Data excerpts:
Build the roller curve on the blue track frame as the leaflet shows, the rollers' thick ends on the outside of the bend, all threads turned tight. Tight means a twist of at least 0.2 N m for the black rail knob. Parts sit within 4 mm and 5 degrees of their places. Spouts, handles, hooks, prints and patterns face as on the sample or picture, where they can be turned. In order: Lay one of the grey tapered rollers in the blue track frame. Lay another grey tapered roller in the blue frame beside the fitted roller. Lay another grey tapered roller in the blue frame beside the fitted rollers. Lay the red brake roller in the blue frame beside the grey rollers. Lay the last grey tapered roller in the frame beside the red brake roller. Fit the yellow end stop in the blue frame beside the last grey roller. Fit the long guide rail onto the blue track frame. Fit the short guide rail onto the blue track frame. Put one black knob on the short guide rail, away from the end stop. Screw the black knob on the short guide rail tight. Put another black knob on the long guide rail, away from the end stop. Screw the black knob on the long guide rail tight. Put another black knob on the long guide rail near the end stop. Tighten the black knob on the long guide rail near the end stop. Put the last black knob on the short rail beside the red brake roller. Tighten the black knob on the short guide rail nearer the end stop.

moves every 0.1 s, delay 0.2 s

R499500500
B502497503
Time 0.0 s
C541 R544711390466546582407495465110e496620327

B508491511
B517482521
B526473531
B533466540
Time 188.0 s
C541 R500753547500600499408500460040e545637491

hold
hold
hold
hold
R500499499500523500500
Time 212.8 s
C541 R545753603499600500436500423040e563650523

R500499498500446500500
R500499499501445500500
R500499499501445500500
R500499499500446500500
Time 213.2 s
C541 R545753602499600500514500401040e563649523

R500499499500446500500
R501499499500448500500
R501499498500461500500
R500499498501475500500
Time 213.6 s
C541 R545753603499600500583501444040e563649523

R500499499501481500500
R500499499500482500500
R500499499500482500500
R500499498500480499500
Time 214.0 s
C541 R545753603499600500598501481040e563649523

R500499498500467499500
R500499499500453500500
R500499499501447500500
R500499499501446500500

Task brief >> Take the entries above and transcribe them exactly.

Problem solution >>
Build the roller curve on the blue track frame as the leaflet shows, the rollers' thick ends on the outside of the bend, all threads turned tight. Tight means a twist of at least 0.2 N m for the black rail knob. Parts sit within 4 mm and 5 degrees of their places. Spouts, handles, hooks, prints and patterns face as on the sample or picture, where they can be turned. In order: Lay one of the grey tapered rollers in the blue track frame. Lay another grey tapered roller in the blue frame beside the fitted roller. Lay another grey tapered roller in the blue frame beside the fitted rollers. Lay the red brake roller in the blue frame beside the grey rollers. Lay the last grey tapered roller in the frame beside the red brake roller. Fit the yellow end stop in the blue frame beside the last grey roller. Fit the long guide rail onto the blue track frame. Fit the short guide rail onto the blue track frame. Put one black knob on the short guide rail, away from the end stop. Screw the black knob on the short guide rail tight. Put another black knob on the long guide rail, away from the end stop. Screw the black knob on the long guide rail tight. Put another black knob on the long guide rail near the end stop. Tighten the black knob on the long guide rail near the end stop. Put the last black knob on the short rail beside the red brake roller. Tighten the black knob on the short guide rail nearer the end stop.

moves every 0.1 s, delay 0.2 s

R499500500
B502497503
Time 0.0 s
C541 R544711390466546582407495465110e496620327

B508491511
B517482521
B526473531
B533466540
Time 188.0 s
C541 R500753547500600499408500460040e545637491

hold
hold
hold
hold
R500499499500523500500
Time 212.8 s
C541 R545753603499600500436500423040e563650523

R500499498500446500500
R500499499501445500500
R500499499501445500500
R500499499500446500500
Time 213.2 s
C541 R545753602499600500514500401040e563649523

R500499499500446500500
R501499499500448500500
R501499498500461500500
R500499498501475500500
Time 213.6 s
C541 R545753603499600500583501444040e563649523

R500499499501481500500
R500499499500482500500
R500499499500482500500
R500499498500480499500
Time 214.0 s
C541 R545753603499600500598501481040e563649523

R500499498500467499500
R500499499500453500500
R500499499501447500500
R500499499501446500500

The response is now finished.